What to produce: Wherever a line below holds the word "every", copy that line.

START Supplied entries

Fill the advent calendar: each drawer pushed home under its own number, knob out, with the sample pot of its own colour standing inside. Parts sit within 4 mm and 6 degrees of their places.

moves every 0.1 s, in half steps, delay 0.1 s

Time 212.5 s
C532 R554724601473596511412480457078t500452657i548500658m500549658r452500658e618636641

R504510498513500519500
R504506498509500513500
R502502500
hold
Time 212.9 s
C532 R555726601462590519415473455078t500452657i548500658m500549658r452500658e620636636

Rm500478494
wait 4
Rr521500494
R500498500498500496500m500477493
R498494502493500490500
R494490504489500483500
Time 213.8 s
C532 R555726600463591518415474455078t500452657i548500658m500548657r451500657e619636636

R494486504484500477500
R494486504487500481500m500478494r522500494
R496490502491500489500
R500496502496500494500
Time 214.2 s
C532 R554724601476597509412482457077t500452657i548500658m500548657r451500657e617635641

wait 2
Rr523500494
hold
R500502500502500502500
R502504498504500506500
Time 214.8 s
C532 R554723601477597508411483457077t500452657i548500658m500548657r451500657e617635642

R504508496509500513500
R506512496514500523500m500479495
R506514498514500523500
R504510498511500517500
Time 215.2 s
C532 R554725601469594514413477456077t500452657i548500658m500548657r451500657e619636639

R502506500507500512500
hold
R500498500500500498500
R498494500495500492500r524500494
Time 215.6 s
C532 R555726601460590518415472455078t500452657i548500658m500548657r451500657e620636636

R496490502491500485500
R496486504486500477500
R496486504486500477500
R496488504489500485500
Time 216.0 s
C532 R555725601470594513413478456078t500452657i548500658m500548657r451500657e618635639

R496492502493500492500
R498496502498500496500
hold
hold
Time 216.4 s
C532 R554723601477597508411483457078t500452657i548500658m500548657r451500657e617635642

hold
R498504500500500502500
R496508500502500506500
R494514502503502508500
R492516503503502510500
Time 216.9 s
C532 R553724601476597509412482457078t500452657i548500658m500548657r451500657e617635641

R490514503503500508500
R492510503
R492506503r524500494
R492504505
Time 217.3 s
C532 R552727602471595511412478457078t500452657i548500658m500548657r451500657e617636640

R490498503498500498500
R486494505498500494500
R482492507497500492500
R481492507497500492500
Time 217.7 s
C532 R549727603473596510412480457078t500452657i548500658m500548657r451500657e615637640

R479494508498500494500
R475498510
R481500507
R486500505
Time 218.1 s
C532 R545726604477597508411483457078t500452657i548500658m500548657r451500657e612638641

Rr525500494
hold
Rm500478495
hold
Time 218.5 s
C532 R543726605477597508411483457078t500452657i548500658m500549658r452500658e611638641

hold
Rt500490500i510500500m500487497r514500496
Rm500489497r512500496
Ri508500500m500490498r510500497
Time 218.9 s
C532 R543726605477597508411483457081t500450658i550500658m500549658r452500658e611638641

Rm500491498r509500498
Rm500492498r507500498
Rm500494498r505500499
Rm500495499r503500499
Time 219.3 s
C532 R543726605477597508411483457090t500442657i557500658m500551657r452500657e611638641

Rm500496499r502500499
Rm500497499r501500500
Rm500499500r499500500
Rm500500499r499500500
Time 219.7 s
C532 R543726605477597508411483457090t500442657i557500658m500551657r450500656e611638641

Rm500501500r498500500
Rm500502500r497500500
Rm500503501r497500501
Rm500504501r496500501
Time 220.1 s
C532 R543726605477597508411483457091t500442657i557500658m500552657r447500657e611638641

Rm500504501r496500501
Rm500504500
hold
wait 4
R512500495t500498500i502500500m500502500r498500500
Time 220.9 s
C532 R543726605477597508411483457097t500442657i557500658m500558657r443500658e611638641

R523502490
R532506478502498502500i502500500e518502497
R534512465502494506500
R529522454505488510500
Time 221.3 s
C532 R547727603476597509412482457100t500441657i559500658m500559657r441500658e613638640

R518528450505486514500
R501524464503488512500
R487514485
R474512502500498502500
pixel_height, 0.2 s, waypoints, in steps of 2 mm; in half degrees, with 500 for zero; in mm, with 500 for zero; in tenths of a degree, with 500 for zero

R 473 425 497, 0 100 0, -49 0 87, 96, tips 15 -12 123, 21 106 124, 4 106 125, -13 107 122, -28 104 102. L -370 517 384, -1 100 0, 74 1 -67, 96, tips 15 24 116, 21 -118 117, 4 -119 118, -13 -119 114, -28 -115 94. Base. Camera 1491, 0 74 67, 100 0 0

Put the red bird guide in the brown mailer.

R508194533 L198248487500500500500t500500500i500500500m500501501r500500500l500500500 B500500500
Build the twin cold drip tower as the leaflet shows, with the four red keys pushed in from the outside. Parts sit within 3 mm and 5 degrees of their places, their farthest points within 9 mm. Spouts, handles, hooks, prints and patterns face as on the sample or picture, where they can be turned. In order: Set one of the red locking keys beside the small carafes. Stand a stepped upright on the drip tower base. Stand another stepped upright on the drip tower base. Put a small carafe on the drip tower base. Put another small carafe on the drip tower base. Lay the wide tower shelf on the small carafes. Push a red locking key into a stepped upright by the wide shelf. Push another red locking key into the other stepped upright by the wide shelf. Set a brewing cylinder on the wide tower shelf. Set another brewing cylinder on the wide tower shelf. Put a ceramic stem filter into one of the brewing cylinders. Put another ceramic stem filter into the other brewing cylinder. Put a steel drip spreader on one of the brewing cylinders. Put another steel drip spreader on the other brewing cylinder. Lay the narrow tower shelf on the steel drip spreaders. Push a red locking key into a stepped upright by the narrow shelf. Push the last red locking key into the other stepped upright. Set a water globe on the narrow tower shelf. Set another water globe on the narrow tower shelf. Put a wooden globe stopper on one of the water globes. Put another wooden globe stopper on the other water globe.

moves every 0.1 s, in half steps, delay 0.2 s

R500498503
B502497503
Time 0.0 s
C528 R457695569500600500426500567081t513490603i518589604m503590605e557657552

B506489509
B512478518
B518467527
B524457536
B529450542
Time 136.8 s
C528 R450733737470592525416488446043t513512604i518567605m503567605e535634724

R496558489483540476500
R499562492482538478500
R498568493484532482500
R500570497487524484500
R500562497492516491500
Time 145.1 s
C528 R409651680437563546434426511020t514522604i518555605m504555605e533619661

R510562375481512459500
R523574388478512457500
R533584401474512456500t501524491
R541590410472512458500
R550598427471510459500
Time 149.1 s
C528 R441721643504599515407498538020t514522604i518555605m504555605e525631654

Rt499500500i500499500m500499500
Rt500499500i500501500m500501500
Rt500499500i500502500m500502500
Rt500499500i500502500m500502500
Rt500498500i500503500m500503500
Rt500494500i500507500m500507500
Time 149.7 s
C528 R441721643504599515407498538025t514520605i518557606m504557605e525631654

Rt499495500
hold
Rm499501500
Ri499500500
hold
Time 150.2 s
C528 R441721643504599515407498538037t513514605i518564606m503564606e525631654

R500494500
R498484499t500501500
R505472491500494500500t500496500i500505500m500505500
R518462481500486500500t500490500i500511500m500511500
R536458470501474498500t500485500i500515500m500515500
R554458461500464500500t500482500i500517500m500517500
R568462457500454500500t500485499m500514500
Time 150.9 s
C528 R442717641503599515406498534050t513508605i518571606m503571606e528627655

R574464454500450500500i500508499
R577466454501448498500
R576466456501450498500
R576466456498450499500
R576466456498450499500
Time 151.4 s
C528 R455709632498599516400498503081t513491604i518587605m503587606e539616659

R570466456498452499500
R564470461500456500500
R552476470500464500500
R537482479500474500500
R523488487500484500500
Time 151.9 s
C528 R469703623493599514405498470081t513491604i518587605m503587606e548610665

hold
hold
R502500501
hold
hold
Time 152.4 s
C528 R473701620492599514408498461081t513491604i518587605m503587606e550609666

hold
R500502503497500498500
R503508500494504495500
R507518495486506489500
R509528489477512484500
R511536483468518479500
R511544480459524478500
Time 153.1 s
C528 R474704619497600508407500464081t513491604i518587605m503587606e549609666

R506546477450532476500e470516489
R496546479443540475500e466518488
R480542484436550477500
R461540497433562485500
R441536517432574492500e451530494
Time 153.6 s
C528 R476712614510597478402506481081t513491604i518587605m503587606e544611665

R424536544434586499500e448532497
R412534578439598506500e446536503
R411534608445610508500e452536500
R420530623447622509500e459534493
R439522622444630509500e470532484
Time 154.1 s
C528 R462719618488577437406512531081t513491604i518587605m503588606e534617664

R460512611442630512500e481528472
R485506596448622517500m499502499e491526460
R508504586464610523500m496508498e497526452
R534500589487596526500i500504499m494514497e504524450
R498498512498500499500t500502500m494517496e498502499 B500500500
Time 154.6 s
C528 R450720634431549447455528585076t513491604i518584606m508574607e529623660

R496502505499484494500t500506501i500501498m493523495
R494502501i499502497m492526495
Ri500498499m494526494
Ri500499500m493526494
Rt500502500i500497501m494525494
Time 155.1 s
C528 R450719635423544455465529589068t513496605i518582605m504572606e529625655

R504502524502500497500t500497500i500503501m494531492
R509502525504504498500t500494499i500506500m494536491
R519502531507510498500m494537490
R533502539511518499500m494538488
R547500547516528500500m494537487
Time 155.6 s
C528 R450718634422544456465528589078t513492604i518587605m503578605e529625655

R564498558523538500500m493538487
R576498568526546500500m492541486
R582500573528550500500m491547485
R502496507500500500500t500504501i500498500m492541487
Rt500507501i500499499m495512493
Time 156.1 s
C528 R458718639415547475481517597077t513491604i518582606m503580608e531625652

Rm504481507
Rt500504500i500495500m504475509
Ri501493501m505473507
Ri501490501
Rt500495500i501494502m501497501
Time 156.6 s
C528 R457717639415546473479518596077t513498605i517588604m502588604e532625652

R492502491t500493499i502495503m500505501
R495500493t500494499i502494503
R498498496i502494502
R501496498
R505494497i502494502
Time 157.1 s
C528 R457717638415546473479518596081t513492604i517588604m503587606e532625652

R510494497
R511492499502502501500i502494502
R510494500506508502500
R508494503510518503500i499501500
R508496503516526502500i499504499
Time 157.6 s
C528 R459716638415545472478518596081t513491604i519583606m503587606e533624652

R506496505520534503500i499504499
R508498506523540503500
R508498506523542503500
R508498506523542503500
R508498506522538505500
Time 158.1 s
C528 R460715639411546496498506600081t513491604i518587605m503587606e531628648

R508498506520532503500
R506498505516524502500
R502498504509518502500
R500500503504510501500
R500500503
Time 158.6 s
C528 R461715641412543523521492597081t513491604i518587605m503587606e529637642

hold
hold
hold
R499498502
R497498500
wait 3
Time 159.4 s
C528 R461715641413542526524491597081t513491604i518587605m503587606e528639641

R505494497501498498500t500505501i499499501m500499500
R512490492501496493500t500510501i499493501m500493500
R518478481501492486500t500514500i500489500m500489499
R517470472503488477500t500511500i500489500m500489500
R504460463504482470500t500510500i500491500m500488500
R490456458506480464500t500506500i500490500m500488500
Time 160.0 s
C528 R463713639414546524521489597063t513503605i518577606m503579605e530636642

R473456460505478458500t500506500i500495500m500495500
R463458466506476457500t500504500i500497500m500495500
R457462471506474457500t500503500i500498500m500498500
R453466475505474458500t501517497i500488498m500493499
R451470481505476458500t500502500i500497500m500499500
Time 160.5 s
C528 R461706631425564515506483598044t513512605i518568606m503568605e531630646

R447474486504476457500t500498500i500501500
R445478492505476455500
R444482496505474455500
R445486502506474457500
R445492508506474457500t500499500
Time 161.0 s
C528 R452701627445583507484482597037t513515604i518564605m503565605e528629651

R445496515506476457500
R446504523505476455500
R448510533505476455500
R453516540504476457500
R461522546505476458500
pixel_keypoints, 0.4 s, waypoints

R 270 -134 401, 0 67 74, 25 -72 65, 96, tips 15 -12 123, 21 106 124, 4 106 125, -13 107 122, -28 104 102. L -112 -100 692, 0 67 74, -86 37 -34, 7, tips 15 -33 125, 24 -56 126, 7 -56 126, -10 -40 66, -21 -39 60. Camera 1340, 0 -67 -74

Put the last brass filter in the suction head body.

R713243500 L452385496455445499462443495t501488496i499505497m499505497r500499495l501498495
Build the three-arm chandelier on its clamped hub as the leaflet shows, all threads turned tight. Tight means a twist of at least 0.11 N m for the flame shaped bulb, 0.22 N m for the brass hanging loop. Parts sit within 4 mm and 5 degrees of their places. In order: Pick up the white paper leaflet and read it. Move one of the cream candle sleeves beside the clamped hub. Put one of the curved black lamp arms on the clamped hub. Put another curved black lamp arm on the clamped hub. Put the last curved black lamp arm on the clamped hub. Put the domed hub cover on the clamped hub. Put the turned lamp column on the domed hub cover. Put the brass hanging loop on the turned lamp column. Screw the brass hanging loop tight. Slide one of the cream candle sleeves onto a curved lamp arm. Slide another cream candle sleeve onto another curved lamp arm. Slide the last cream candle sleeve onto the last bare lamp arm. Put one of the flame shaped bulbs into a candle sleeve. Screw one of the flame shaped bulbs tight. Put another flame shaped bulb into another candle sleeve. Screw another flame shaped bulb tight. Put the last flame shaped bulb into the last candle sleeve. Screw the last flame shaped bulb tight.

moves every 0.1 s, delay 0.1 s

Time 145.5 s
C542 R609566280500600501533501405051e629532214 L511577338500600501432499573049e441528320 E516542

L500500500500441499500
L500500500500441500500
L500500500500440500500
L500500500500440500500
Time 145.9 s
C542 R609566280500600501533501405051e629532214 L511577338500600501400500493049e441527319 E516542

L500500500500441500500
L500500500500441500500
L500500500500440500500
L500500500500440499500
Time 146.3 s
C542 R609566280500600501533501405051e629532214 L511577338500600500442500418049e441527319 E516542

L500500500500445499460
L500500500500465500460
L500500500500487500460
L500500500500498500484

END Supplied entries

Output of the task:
moves every 0.1 s, in half steps, delay 0.1 s
moves every 0.1 s, in half steps, delay 0.2 s
moves every 0.1 s, delay 0.1 s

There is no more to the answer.